By Simon Swords – Chair – IA Engine

When Fundipedia applied to join the IA Engine Innovator Programme in 2020, our software was flying under the radar. We were solving a real problem in asset management and had a few clients but I was still figuring out how to explain our solution clearly.
It’s fair to say that many early stage firms find themselves in a position of less than 100% clarity – and that’s okay. This is part of the journey.
Now as the chair of the IA Engine I’ve read dozens of fintech applications to the cohort, and there are common mistakes made that are easily avoided – even if your message is not 100% refined to your liking.

This post sets out key mistakes to avoid so you can avoid them when you apply.

1. It’s all about the problem, and really not about the technology.

Don’t talk about your product, your stack or AI. Start with the problem you’re solving.

In our case, asset managers were wasting time and money ineffectively managing their growing pool of fund data across spreadsheets and silos.
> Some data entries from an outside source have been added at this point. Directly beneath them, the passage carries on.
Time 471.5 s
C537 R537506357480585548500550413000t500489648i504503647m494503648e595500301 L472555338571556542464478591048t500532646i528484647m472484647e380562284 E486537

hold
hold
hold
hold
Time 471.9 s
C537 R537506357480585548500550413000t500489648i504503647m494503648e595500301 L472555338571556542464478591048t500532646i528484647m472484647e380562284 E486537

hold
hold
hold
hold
Fundipedia created one accurate and trustworthy source of funds and associated data so they could improve accuracy, governance and downstream dissemination.
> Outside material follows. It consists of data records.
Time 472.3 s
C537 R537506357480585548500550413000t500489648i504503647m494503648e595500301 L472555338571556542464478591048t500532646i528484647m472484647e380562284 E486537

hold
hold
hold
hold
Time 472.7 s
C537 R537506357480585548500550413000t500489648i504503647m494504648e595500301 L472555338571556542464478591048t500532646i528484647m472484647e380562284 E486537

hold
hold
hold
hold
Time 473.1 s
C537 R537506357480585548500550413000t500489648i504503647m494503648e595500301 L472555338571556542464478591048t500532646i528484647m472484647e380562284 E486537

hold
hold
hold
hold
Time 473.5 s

You should refine your message until you can describe what your solution does in a single statement.  In other words, could you explain what your solution does to your parents or people outside of the industry?

2. Be frank, no jargon

Many applications are full of jargon. Keep yours clean and simple.

Focus on what you actually deliver and how it links back to the core problem statement you solve:

For us, this included tangible features and benefits such as
• Customisable data model and workflows to store and process any data
• A customisable rules engine for data validation – with 1000+ rules out of the box
• Full audit trail for all data changes
• One-click reporting for a range of downstream dissemination points, also out of the boxThese are short and clear benefits that tie back to the problem statement.

3. Don’t overstate AI

It is of course sensible to mention that you use AI, but the technology isn’t the story. The problem you’re fixing is.

The reality is that buyers care about outcomes, not algorithms. If you can’t explain the practical impact without saying “AI”, you haven’t nailed your pitch yet.

4. Quantify the impact

Everyone says they “create efficiencies”. Show it.

We shared numbers that proved our value:
• 14 days of manual effort saved each month across impacted teams
• Faster product launches because distributors got data in real time
• Improved data accuracy on platforms like Morningstar and FE FundInfoNumbers get attention. They make your benefits tangible.

5. Show that you understand the industry

The IA Engine wants FinTechs that understand how the asset management industry works.

We called out the job titles we wanted to speak to and referenced the clients we’d already worked with such as Barclays and M&G. This evidenced that we knew our target market and where we fit within it.

6. Contribute as much as you take

This was key – our application didn’t just focus on what we wanted to gain. We also talked about what we wanted to give back.

We said we wanted to help shape an industry data standard and share knowledge through our user community. That mindset matters. IA Engine is a community, not a sales channel.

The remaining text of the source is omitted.